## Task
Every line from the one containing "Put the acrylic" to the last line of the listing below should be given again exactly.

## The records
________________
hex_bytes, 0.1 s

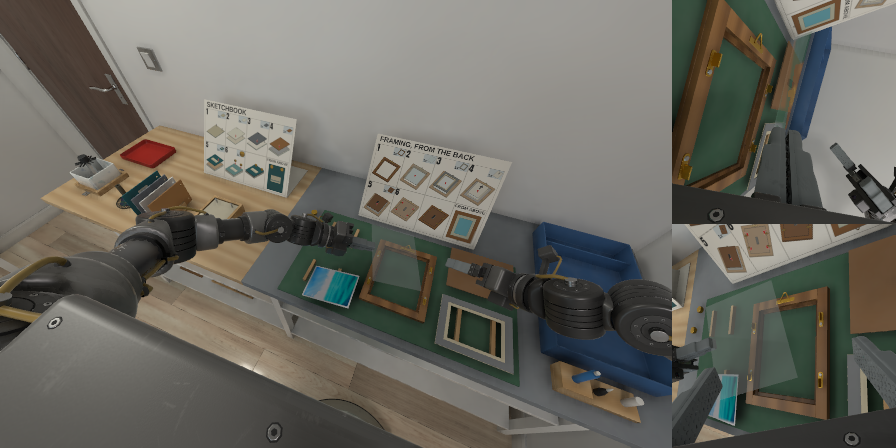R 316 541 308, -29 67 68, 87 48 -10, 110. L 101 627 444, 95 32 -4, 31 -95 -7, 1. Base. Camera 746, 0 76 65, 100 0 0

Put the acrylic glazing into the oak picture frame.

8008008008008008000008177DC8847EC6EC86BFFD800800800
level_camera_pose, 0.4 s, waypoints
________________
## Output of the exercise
Put the acrylic glazing into the oak picture frame.

8008008008008008000008177DC8847EC6EC86BFFD800800800
level_camera_pose, 0.4 s, waypoints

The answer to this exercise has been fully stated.